箒と一夏が上空へと飛び立ち、ある程度の高さに到達すると一夏が停止する。
一夏の前に箒が到着し、箒は《紅椿》の専用武器である二本の刀である《雨月》と《空裂》を構えた。
「行くぞ! 一夏!!」
そして、箒の言葉で戦いが始まった。
『…………』
最初に仕掛けて来たのは箒の方だった。
武士道らしく真正面からの攻撃。
『《支配者の神域》』
一夏の身体が七色の光に包まれ、箒の《雨月》が空振りになる。
「な!?」
箒は一夏が一瞬にして消える単一仕様能力は今まで散々見て来た。
しかし、箒はそんな卑怯な技を一夏は使わないと思い込んでおり、一瞬の隙が出来てしまう。
『《雷閃》』
一夏が転移した先は箒の背後であり、転移が完了すると同時に大槍から雷を放った。
箒は一夏が放った雷に反応することが出来ず、背後から直撃する。
「がぁ!? 卑怯だぞ!! 正々堂々と戦え!!」
未だに武士道精神を言い出す箒。
しかし、一夏はそんな箒の言葉を吐き捨てた。
『卑怯? 甘ぇ事言ってんじゃねぇよ。聖者でも相手にしてるつもりか?』
「っ……」
《リンドヴルム》の大槍の特殊武装《雷光穿槍》から放たれた雷撃にはスタン効果があり、箒の《紅椿》から複数のアラームが鳴り響いている。

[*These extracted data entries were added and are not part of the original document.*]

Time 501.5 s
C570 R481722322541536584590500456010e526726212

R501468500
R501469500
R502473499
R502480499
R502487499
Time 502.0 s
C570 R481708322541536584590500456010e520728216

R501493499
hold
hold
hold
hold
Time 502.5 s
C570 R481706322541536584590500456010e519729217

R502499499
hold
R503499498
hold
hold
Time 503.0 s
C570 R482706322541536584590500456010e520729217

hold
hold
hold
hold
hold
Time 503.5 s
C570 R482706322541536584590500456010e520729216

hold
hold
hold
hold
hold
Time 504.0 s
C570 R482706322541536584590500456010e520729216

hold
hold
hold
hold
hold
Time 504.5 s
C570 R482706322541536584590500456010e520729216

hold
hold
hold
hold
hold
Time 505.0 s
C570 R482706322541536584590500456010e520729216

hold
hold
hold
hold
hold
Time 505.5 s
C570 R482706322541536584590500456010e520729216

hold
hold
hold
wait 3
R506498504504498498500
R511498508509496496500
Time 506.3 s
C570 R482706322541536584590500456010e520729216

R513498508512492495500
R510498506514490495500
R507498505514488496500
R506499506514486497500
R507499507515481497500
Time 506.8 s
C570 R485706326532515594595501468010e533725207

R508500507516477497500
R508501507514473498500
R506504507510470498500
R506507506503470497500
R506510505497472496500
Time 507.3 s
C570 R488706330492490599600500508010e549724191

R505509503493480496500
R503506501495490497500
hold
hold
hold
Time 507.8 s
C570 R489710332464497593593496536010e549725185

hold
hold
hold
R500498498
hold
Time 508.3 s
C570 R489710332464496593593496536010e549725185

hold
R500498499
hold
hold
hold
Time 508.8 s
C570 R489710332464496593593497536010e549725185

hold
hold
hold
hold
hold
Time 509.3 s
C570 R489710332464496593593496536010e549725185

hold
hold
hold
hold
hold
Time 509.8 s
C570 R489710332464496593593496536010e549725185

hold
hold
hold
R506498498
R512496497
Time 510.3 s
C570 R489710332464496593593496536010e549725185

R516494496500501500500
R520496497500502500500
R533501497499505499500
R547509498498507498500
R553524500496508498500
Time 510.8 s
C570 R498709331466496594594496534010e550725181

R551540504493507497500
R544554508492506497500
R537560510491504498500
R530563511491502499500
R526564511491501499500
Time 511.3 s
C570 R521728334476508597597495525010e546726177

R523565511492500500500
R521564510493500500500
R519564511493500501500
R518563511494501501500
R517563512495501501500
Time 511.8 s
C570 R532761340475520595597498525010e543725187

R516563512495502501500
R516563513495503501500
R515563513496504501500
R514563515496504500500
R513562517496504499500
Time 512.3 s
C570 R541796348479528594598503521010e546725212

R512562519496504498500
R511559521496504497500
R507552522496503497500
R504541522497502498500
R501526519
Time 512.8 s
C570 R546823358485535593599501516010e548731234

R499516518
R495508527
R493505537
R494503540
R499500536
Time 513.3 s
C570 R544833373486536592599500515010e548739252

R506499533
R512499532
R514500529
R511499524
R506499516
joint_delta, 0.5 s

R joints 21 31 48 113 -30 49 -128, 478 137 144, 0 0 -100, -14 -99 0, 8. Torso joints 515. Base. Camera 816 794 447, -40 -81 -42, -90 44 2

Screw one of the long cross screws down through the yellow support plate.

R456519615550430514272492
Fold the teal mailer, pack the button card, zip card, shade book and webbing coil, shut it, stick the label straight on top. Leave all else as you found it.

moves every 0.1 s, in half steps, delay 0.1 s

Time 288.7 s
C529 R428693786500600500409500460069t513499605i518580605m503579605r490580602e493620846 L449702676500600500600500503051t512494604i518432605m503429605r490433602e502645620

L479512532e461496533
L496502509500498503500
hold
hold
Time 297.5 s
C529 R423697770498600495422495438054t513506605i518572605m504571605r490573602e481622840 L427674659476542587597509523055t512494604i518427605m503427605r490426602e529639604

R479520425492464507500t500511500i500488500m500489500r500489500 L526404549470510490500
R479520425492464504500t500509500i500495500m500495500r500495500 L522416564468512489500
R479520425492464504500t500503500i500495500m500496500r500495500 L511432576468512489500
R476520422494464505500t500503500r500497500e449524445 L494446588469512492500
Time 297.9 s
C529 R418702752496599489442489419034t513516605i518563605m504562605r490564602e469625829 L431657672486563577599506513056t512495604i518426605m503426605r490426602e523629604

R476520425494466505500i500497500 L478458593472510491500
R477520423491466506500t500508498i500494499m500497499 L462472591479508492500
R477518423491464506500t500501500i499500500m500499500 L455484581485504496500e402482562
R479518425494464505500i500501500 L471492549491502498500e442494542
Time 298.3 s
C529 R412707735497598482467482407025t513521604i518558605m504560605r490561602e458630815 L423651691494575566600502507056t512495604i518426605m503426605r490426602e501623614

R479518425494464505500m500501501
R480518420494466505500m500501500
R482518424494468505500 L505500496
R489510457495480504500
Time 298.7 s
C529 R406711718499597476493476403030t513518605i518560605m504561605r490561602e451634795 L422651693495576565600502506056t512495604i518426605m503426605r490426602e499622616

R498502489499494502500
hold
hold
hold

動きが鈍った敵など一夏からしてみれば、ただの的でしかなかった。
「くそ! 動け、《紅椿》!!」
そこから先は一方的な戦いでしかなかった。
一夏の電撃を受けた《紅椿》は一夏の大槍から攻撃など避けることは出来ず、《紅椿》の装甲を破壊していく。
『《雷光穿槍》』
「ぐぅ!!」
箒も負けまいと一夏の《雷光穿槍》を《雨月》と《空裂》で無理矢理受け止める。
『《星光爆破》』
一夏はさらに上空に《星光爆破》の光弾を撃ち上げた。
箒は一夏がなぜそんなことしたのか分からなかったが、その後に思い知る。
『《支配者の神域》』
一瞬にして視界が変わる箒。
眼の前には一夏が放った光弾があった。
「な!?」
一夏は箒を《支配者の神域》で光弾の着地地点へと飛ばしたのだ。
制限された質量、転移範囲さえ合っていれば、何でも転移させることができる。
回避とかに使う《支配者の神域》を一夏は箒に使ったのだ。
『チェックメイト』
箒の前で光弾が弾け、轟音が鳴り響いた。
光が収まると大破した《紅椿》が落ちてくる。
一夏は溜め息を吐きながら、箒を捕まえた。
『ほらよ、そいつをさっさと医務室に連れて行け』
一夏は箒を山田先生に投げ渡すと、プルプルと握り潰す拳をする束の方へと振り向いた。
『満足したか? お前が言っていた屑機が勝っちまったぞ?』
「何でよ、何で!! あたしが作った機体は今までの中で最高作品だったんだよ!! どうして、そんな屑機体がぁ!!」
束は納得がいかなかった。
箒が武士道精神で馬鹿正直に真正面から仕掛けてきたのも敗因の一つかもしれないが、それだけではない。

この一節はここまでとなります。